We've been following the lawsuit down in Australia, where AFACT, the local entertainment industry "anti-piracy" group, has sued ISP iiNet
, complaining that the ISP refused to do anything when it would send over infringement notices. From the beginning, iiNet's response has been clear:
They send us a list of IP addresses and say 'this IP address was involved in a breach on this date'. We look at that say 'well what do you want us to do with this? We can't release the person's details to you on the basis of an allegation and we can't go and kick the customer off on the basis of an allegation from someone else'. So we say 'you are alleging the person has broken the law; we're passing it to the police. Let them deal with it'.
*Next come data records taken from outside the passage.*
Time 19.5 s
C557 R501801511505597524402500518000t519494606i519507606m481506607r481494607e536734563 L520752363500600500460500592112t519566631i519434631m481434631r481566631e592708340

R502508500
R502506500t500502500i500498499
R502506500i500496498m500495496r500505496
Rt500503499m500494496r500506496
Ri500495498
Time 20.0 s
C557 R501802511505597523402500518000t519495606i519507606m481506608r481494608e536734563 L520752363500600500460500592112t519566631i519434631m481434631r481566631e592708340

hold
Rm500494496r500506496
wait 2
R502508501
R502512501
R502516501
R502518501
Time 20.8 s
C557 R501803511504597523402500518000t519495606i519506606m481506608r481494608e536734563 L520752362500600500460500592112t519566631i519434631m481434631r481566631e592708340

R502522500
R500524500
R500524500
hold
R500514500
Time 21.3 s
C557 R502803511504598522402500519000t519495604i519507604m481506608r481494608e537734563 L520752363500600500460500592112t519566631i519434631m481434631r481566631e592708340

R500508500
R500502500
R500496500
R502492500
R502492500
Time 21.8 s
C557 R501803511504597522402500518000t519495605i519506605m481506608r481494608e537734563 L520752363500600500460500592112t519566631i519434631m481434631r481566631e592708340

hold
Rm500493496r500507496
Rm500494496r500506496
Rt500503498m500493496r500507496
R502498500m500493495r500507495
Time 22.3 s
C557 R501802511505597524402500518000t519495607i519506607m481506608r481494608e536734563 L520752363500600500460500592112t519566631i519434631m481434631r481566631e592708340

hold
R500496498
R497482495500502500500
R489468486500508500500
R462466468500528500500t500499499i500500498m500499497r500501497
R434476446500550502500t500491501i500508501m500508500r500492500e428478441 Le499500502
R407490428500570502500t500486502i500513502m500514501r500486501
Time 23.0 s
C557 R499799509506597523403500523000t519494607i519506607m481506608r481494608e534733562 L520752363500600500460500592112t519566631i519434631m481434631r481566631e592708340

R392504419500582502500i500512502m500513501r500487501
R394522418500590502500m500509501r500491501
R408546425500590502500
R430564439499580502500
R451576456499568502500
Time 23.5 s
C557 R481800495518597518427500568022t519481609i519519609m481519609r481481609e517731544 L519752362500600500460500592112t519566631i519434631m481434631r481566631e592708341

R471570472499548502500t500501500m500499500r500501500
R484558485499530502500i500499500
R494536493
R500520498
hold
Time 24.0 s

AFACT continues to insist that iiNet should be responsible for becoming copyright cops themselves, and had won an early battle, forcing iiNet to hand over "sample" records
of users. However, Big Al points us to the latest news, where iiNet is claiming that not complying with AFACT's usual demands (it is handing over the sample data after working out the details) isn't just an issue of iiNet not wanting to be AFACT's enforcer, but that it violates Australia's telecom act
, and could be a serious breach of privacy laws:
"Under the Act, it is illegal for iiNet to use customers' personal information in the manner demanded by AFACT without a court order or warrant. Breaches of the privacy provisions of the Act can attract a two-year gaol sentence."
Separately, iiNet noted:
"To examine customer communications on the basis of a third party's allegations would be a criminal act for us to engage in."
"Our starting position on this would be there is good public policy reasons for why Australia Post should not be opening your letters. And good reasons for why carriers should not be listening to your phone calls or looking at what you download. Our view is that would constitute a criminal offence."
It should come as no surprise that AFACT isn't buying this, calling it a "very novel" argument and one it hadn't seen before, and claiming that IP address information is not the sort of information that's meant to be included under the telco act, since it's not really "confidential." This case just gets more and more fun to watch (though, if I had to guess, iiNet's arguments probably won't prevail).